Most of the applications I've worked with over the years have been enterprise applications requiring the management of lots of data. Development teams working on such projects often treat the database as a completely separate entity from the application. This sometimes stems from an organizational structure that separates the database team from the application-development teams. Other times, it's simply what teams are used to doing. Either way, I've found that this separation leads to some of the following practices (or lack thereof):
- Manually applying changes to the database
- Not sharing database changes with other members of the team
- Inconsistent approaches to applying (database or data) changes
- Ineffective manual mechanisms for managing changes from one database version to the next
These are inefficient practices that leave developers out of sync with data changes. Moreover, they can cause the application's users to experience problems with inconsistent or corrupt data.
Figure 1 illustrates the manual approach that's often used on software development projects. Manual changes are often inconsistently applied and error prone, and they can make it difficult to undo what's already been done or analyze the history of database changes over time. For example, a DBA might remember to apply changes to the lookup data on one occasion, but a developer might forget to insert this data later into the same table.
Figure 1. Manually applying database changes
You can avoid the manual approach's pitfalls by implementing a database change strategy that minimizes human intervention. Through a combination of practices and tools, you can use a consistent and repeatable process for applying changes to your database and data. In this article, I'll cover:
- Using a tool called LiquiBase to migrate between database versions
- How to run database migrations automatically
- Practices for consistently applying database changes
- Applying database refactorings using LiquiBase
In Figure 2, a Build/Continuous Integration server polls for changes to the version-control repository (such as Subversion). When it finds a change in the repository, it runs an automated build script that uses LiquiBase to update the database.

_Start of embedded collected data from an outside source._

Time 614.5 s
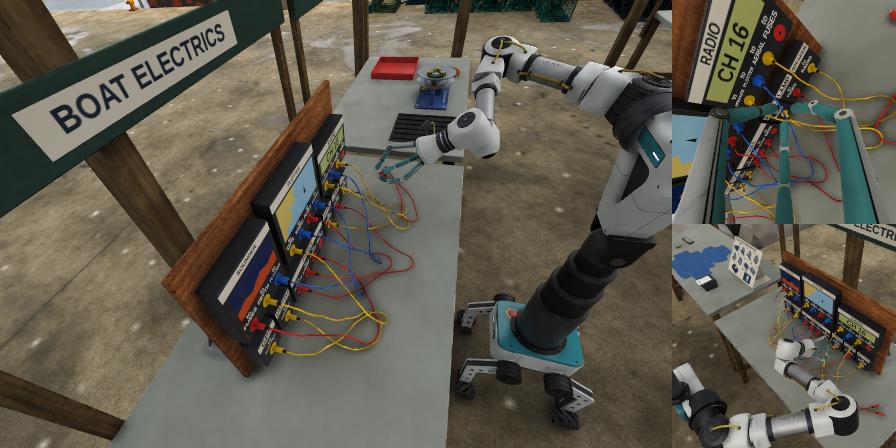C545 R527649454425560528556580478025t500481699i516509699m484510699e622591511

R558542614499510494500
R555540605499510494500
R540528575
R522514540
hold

Figure 2. Automating database migration
By using a process like the one illustrated in Figure 2, anyone on the team can apply the same changes to the database — either locally or on a shared database server. Moreover, because the process uses automated scripts, these changes can be applied in different environments without anyone laying a finger on the database and its contents.
LiquiBase — available since 2006 — is an open source, freely available tool for migrating from one database version to another (see Resources). A handful of other open source database-migration tools are on the scene as well, including openDBcopy and dbdeploy. LiquiBase supports 10 database types, including DB2, Apache Derby, MySQL, PostgreSQL, Oracle, Microsoft® SQL Server, Sybase, and HSQL.

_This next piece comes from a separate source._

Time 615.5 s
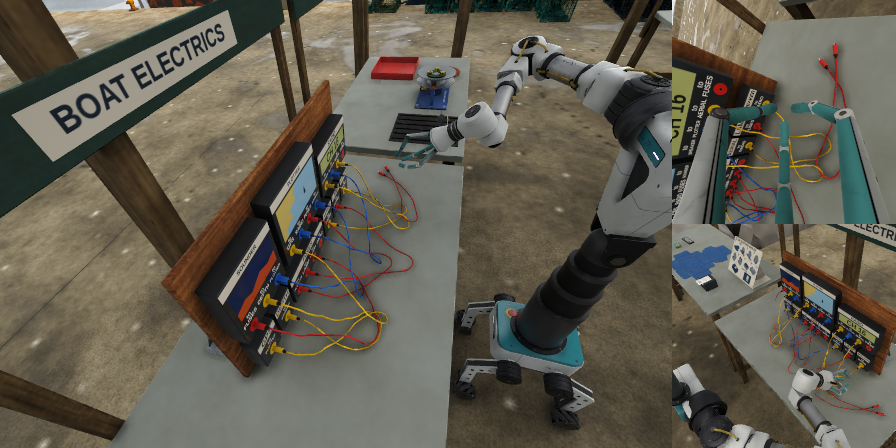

To install LiquiBase, download the compressed LiquiBase Core file, extract it, and place the included liquibase-version.jar file in your system's path.
Getting started with LiquiBase takes four steps:
- Create a database change log file.
- Create a change set inside the change log file.

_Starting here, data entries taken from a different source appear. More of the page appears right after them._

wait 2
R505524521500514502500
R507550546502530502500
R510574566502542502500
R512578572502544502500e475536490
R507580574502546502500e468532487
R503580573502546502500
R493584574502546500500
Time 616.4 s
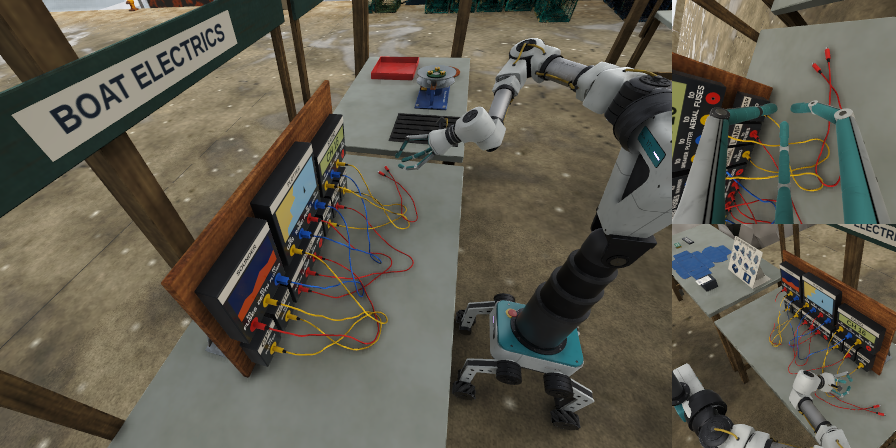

- Run the change set against a database via the command line or a build script.
- Verify the change in the database.
The first step to running LiquiBase, as demonstrated in Listing 1, is to create an XML file known as the database change log:
Listing 1. Defining a change set in a LiquiBase XML file
<?xml version="1.0" encoding="UTF-8"?> <databaseChangeLog xmlns="http://www.liquibase.org/xml/ns/dbchangelog/1.7" xmlns:xsi="http://www.w3.org/2001/XMLSchema-instance" xsi:schemaLocation="http://www.liquibase.org/xml/ns/dbchangelog/1.7 http://www.liquibase.org/xml/ns/dbchangelog/dbchangelog-1.7.xsd"> <changeSet id="2" author="paul"> <createTable tableName="brewer"> <column name="id" type="int"> <constraints primaryKey="true" nullable="false"/> </column> <column name="name" type="varchar(255)"> <constraints nullable="false"/> </column> <column name="active" type="boolean" defaultValue="1"/> </createTable> </changeSet> </databaseChangeLog>
As you can see, the database change log file includes a reference to an XML schema (the dbchangelog-1.7.xsd file included in the LiquiBase installation). In the change log file, I create a
<changeSet>. Within the
<changeSet>, I apply changes to the database in a structured manner, as defined in the LiquiBase schema.
After defining the change set, I can run LiquiBase from the command line, as shown in Listing 2:
Listing 2. Running LiquiBase from the command line
liquibase --driver=org.apache.derby.jdbc.EmbeddedDriver \ --classpath=derby.jar \ --changeLogFile=database.changelog.xml \ --url=jdbc:derby:brewery;create=true \ --username= --password= \ update
In this example, I run LiquiBase passing in:
- The database driver
- The classpath for the location of the database driver's JAR file
- The name of the change log file that I created (shown in Listing 1) called database.changelog.xml
- The URL for the database
- A username and password
Finally, Listing 2 calls the
update command to tell LiquiBase to make my changes to the database.
Instead of using the command-line option, I can make the database changes as part of the automated build by calling the Ant task provided by LiquiBase. Listing 3 shows an example of this Ant task:
Listing 3. Ant script to execute the
<target name="update-database"> <taskdef name="updateDatabase" classname="liquibase.ant.DatabaseUpdateTask" classpathref="project.class.path" /> <updateDatabase changeLogFile="database.changelog.xml" driver="org.apache.derby.jdbc.EmbeddedDriver" url="jdbc:derby:brewery" username="" password="" dropFirst="true" classpathref="project.class.path"/> </target>
In Listing 3, I create a target called
it, I define the specific LiquiBase Ant task I wish to use, calling it
updateDatabase. I pass the required values, including the
changeLogFile (which specifies the change log file defined in Listing 1) and connection information for the database. The classpath defined in
classpathref must contain liquibase-version.jar.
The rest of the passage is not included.